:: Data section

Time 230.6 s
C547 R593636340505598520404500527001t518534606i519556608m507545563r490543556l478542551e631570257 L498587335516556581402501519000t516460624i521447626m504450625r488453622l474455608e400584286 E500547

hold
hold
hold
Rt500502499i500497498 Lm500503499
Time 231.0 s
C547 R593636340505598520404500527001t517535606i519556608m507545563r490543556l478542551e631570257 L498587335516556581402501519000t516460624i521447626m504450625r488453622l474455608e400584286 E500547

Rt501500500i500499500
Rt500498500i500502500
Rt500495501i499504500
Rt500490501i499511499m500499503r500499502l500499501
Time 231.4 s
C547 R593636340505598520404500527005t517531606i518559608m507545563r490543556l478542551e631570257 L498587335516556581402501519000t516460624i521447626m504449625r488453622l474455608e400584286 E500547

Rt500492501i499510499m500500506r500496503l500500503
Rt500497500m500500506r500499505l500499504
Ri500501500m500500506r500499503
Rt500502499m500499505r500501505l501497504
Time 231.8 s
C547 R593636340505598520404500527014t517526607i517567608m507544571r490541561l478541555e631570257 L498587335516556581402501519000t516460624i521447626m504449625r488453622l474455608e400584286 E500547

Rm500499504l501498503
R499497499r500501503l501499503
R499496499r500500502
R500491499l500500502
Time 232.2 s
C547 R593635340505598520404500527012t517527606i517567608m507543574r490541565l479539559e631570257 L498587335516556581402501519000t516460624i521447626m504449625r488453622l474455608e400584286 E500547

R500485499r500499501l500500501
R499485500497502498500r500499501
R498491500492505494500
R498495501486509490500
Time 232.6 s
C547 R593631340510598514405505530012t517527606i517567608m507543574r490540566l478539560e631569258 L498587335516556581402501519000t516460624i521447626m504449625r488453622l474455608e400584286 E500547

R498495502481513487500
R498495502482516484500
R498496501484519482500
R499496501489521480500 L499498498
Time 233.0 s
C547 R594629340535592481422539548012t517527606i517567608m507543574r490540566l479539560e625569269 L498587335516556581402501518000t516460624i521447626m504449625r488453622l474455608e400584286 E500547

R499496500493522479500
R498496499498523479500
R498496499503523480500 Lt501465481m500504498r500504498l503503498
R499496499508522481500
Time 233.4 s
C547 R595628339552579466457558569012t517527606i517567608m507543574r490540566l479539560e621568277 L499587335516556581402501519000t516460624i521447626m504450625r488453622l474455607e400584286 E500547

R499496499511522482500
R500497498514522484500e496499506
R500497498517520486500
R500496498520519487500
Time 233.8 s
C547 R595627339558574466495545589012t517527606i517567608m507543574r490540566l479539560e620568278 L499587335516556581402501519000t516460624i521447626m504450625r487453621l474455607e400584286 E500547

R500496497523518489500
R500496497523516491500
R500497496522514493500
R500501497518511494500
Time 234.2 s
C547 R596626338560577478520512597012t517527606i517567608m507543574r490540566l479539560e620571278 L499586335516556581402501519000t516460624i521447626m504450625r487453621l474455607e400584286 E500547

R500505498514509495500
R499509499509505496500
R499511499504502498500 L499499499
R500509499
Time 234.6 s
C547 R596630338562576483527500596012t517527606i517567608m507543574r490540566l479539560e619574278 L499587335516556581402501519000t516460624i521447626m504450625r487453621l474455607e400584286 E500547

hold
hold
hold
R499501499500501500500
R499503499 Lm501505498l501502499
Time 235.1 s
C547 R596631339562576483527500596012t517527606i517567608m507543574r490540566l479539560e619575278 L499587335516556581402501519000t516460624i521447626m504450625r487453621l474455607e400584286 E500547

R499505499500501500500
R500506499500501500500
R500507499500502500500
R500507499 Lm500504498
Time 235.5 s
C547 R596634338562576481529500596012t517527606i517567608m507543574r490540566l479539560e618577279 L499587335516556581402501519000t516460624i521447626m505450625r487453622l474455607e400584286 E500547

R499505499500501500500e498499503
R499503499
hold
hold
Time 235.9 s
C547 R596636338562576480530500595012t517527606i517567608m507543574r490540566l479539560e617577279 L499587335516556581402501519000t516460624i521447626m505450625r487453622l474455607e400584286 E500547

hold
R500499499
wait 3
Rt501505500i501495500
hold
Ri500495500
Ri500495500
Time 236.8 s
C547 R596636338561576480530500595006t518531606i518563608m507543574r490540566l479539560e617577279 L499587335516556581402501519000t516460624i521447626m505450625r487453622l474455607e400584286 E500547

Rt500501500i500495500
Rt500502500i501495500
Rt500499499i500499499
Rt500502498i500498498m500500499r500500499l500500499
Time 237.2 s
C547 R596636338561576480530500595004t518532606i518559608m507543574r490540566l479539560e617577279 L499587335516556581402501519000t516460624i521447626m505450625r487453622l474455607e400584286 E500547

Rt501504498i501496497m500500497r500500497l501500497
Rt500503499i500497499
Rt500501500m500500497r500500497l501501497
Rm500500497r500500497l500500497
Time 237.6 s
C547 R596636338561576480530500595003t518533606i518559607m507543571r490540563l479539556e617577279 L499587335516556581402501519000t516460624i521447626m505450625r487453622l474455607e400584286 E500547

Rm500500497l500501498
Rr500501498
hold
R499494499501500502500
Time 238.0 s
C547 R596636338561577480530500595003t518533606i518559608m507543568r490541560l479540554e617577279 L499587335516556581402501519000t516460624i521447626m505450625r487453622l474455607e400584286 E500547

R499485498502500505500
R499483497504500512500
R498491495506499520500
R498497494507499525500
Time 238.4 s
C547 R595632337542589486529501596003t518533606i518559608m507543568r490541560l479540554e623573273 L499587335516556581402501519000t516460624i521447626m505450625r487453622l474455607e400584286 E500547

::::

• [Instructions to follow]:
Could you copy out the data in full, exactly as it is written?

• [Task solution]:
Time 230.6 s
C547 R593636340505598520404500527001t518534606i519556608m507545563r490543556l478542551e631570257 L498587335516556581402501519000t516460624i521447626m504450625r488453622l474455608e400584286 E500547

hold
hold
hold
Rt500502499i500497498 Lm500503499
Time 231.0 s
C547 R593636340505598520404500527001t517535606i519556608m507545563r490543556l478542551e631570257 L498587335516556581402501519000t516460624i521447626m504450625r488453622l474455608e400584286 E500547

Rt501500500i500499500
Rt500498500i500502500
Rt500495501i499504500
Rt500490501i499511499m500499503r500499502l500499501
Time 231.4 s
C547 R593636340505598520404500527005t517531606i518559608m507545563r490543556l478542551e631570257 L498587335516556581402501519000t516460624i521447626m504449625r488453622l474455608e400584286 E500547

Rt500492501i499510499m500500506r500496503l500500503
Rt500497500m500500506r500499505l500499504
Ri500501500m500500506r500499503
Rt500502499m500499505r500501505l501497504
Time 231.8 s
C547 R593636340505598520404500527014t517526607i517567608m507544571r490541561l478541555e631570257 L498587335516556581402501519000t516460624i521447626m504449625r488453622l474455608e400584286 E500547

Rm500499504l501498503
R499497499r500501503l501499503
R499496499r500500502
R500491499l500500502
Time 232.2 s
C547 R593635340505598520404500527012t517527606i517567608m507543574r490541565l479539559e631570257 L498587335516556581402501519000t516460624i521447626m504449625r488453622l474455608e400584286 E500547

R500485499r500499501l500500501
R499485500497502498500r500499501
R498491500492505494500
R498495501486509490500
Time 232.6 s
C547 R593631340510598514405505530012t517527606i517567608m507543574r490540566l478539560e631569258 L498587335516556581402501519000t516460624i521447626m504449625r488453622l474455608e400584286 E500547

R498495502481513487500
R498495502482516484500
R498496501484519482500
R499496501489521480500 L499498498
Time 233.0 s
C547 R594629340535592481422539548012t517527606i517567608m507543574r490540566l479539560e625569269 L498587335516556581402501518000t516460624i521447626m504449625r488453622l474455608e400584286 E500547

R499496500493522479500
R498496499498523479500
R498496499503523480500 Lt501465481m500504498r500504498l503503498
R499496499508522481500
Time 233.4 s
C547 R595628339552579466457558569012t517527606i517567608m507543574r490540566l479539560e621568277 L499587335516556581402501519000t516460624i521447626m504450625r488453622l474455607e400584286 E500547

R499496499511522482500
R500497498514522484500e496499506
R500497498517520486500
R500496498520519487500
Time 233.8 s
C547 R595627339558574466495545589012t517527606i517567608m507543574r490540566l479539560e620568278 L499587335516556581402501519000t516460624i521447626m504450625r487453621l474455607e400584286 E500547

R500496497523518489500
R500496497523516491500
R500497496522514493500
R500501497518511494500
Time 234.2 s
C547 R596626338560577478520512597012t517527606i517567608m507543574r490540566l479539560e620571278 L499586335516556581402501519000t516460624i521447626m504450625r487453621l474455607e400584286 E500547

R500505498514509495500
R499509499509505496500
R499511499504502498500 L499499499
R500509499
Time 234.6 s
C547 R596630338562576483527500596012t517527606i517567608m507543574r490540566l479539560e619574278 L499587335516556581402501519000t516460624i521447626m504450625r487453621l474455607e400584286 E500547

hold
hold
hold
R499501499500501500500
R499503499 Lm501505498l501502499
Time 235.1 s
C547 R596631339562576483527500596012t517527606i517567608m507543574r490540566l479539560e619575278 L499587335516556581402501519000t516460624i521447626m504450625r487453621l474455607e400584286 E500547

R499505499500501500500
R500506499500501500500
R500507499500502500500
R500507499 Lm500504498
Time 235.5 s
C547 R596634338562576481529500596012t517527606i517567608m507543574r490540566l479539560e618577279 L499587335516556581402501519000t516460624i521447626m505450625r487453622l474455607e400584286 E500547

R499505499500501500500e498499503
R499503499
hold
hold
Time 235.9 s
C547 R596636338562576480530500595012t517527606i517567608m507543574r490540566l479539560e617577279 L499587335516556581402501519000t516460624i521447626m505450625r487453622l474455607e400584286 E500547

hold
R500499499
wait 3
Rt501505500i501495500
hold
Ri500495500
Ri500495500
Time 236.8 s
C547 R596636338561576480530500595006t518531606i518563608m507543574r490540566l479539560e617577279 L499587335516556581402501519000t516460624i521447626m505450625r487453622l474455607e400584286 E500547

Rt500501500i500495500
Rt500502500i501495500
Rt500499499i500499499
Rt500502498i500498498m500500499r500500499l500500499
Time 237.2 s
C547 R596636338561576480530500595004t518532606i518559608m507543574r490540566l479539560e617577279 L499587335516556581402501519000t516460624i521447626m505450625r487453622l474455607e400584286 E500547

Rt501504498i501496497m500500497r500500497l501500497
Rt500503499i500497499
Rt500501500m500500497r500500497l501501497
Rm500500497r500500497l500500497
Time 237.6 s
C547 R596636338561576480530500595003t518533606i518559607m507543571r490540563l479539556e617577279 L499587335516556581402501519000t516460624i521447626m505450625r487453622l474455607e400584286 E500547

Rm500500497l500501498
Rr500501498
hold
R499494499501500502500
Time 238.0 s
C547 R596636338561577480530500595003t518533606i518559608m507543568r490541560l479540554e617577279 L499587335516556581402501519000t516460624i521447626m505450625r487453622l474455607e400584286 E500547

R499485498502500505500
R499483497504500512500
R498491495506499520500
R498497494507499525500
Time 238.4 s
C547 R595632337542589486529501596003t518533606i518559608m507543568r490541560l479540554e623573273 L499587335516556581402501519000t516460624i521447626m505450625r487453622l474455607e400584286 E500547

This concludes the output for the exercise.